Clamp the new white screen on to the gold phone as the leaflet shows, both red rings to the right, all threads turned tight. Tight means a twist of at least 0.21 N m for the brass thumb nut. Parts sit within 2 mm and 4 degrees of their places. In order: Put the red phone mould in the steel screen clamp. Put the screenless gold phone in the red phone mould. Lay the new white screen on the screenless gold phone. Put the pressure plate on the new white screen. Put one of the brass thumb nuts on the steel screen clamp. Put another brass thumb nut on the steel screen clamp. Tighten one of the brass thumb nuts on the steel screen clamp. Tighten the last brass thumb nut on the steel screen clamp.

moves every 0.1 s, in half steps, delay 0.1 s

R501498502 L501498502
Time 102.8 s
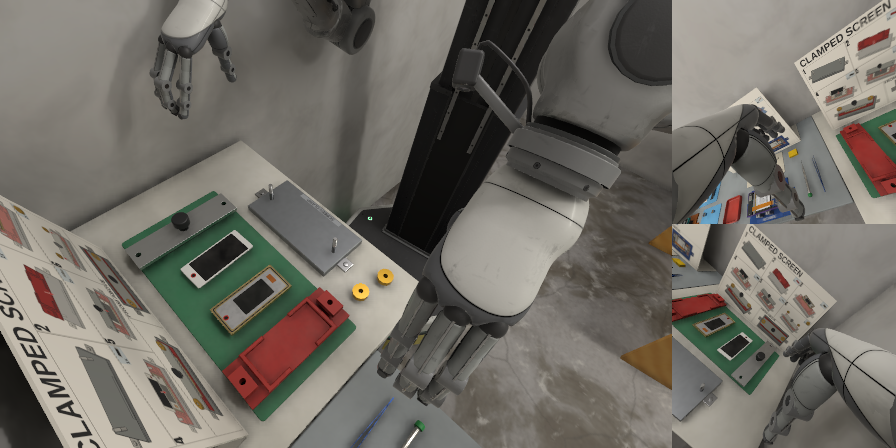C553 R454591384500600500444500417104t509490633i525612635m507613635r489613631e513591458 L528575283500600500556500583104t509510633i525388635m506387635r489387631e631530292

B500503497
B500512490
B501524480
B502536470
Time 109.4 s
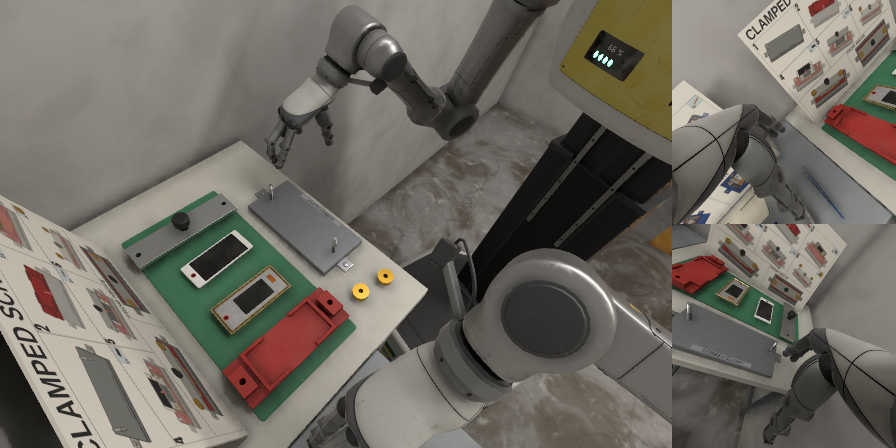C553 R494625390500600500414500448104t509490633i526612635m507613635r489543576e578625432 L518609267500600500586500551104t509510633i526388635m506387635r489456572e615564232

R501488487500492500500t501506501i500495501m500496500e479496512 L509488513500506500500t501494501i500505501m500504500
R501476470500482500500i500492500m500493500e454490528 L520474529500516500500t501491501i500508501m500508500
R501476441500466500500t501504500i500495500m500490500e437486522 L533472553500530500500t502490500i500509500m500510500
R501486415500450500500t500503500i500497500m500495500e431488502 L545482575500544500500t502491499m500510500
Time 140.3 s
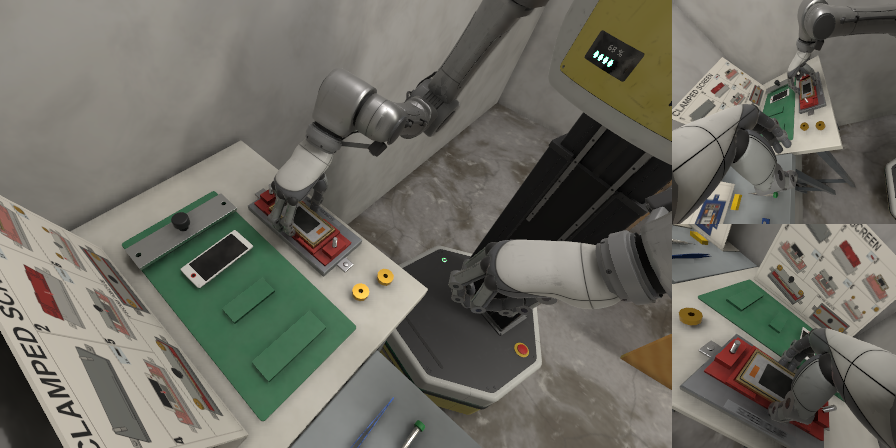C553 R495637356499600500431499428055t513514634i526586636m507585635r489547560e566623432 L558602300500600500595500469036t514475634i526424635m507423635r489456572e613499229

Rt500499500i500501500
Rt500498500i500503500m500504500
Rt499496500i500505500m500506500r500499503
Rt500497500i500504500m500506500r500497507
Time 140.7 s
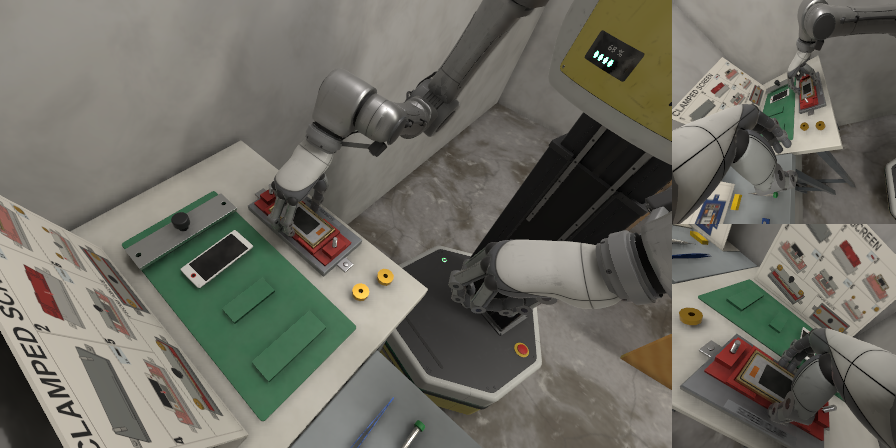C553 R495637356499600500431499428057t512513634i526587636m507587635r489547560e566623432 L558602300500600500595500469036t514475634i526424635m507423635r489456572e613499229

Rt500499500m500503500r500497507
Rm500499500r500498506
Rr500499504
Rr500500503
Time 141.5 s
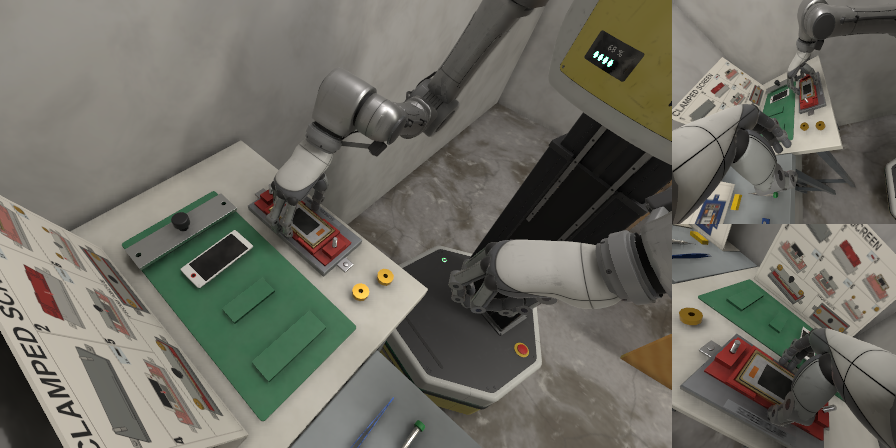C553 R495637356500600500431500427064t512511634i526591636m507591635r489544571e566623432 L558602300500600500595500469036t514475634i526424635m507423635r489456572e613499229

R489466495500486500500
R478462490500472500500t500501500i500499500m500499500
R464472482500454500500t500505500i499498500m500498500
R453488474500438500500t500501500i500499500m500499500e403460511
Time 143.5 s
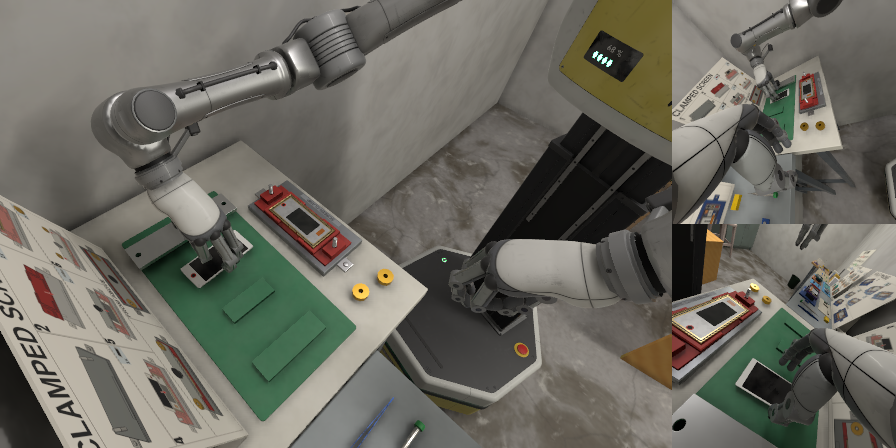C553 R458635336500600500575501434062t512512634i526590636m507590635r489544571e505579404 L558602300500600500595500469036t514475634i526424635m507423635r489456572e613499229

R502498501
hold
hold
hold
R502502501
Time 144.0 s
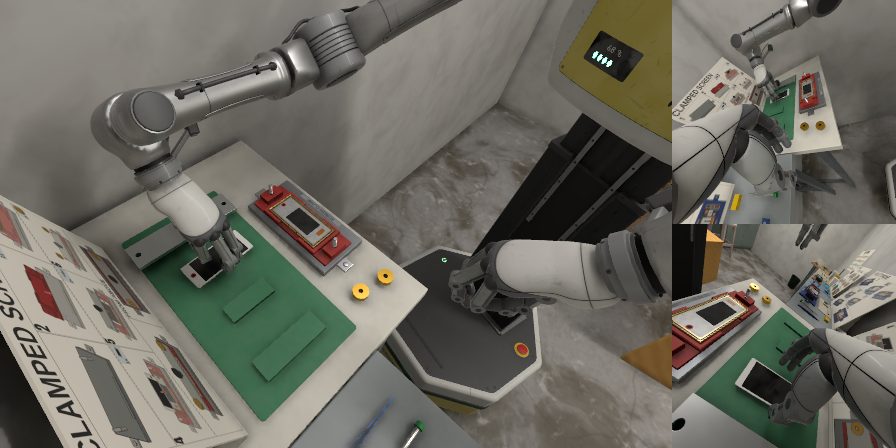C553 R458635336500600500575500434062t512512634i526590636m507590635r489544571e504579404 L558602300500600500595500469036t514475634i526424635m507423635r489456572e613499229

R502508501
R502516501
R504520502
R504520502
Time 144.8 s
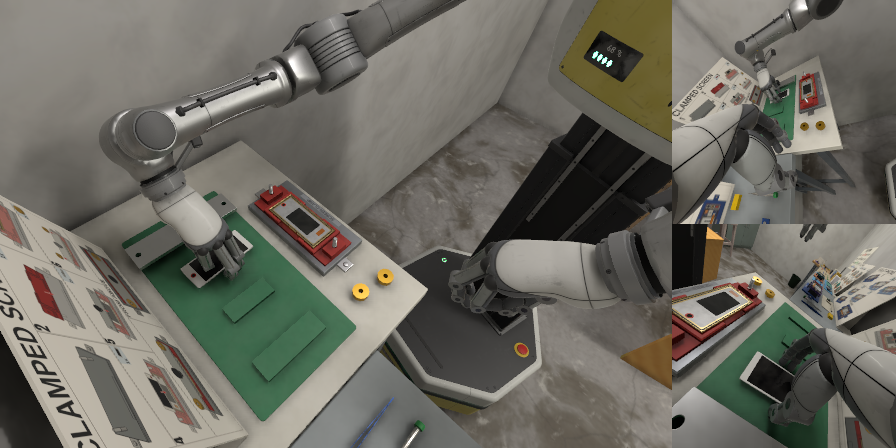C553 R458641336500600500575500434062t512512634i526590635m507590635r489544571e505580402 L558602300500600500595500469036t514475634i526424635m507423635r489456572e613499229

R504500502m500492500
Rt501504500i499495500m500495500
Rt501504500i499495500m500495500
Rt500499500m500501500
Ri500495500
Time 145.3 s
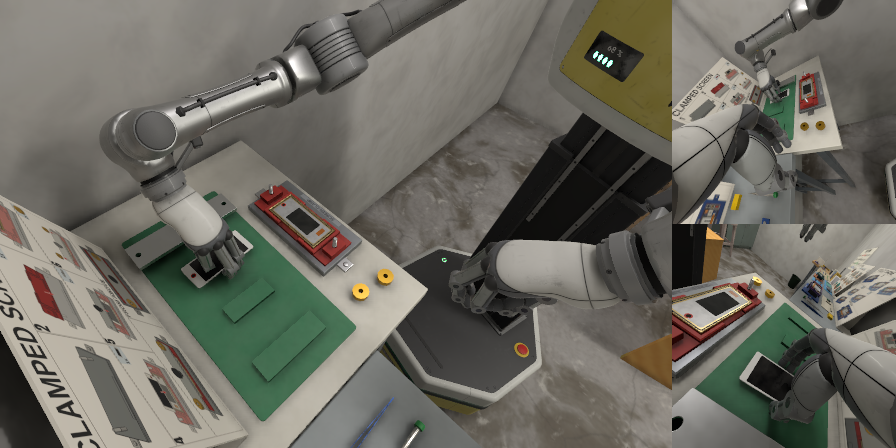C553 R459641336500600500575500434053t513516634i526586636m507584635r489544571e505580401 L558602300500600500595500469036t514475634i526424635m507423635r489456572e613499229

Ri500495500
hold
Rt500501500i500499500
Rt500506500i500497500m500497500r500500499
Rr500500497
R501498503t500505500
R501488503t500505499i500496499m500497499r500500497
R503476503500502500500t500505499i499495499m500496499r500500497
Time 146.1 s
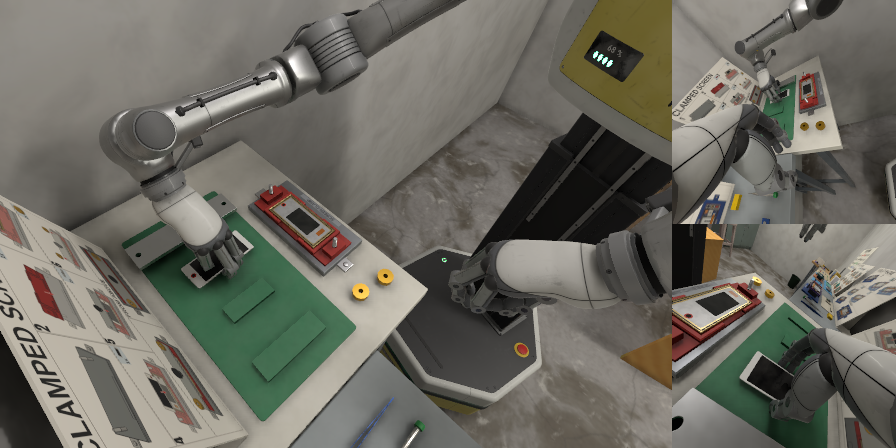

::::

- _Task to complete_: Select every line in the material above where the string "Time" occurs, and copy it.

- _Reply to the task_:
Time 102.8 s
Time 109.4 s
Time 140.3 s
Time 140.7 s
Time 141.5 s
Time 143.5 s
Time 144.0 s
Time 144.8 s
Time 145.3 s
Time 146.1 s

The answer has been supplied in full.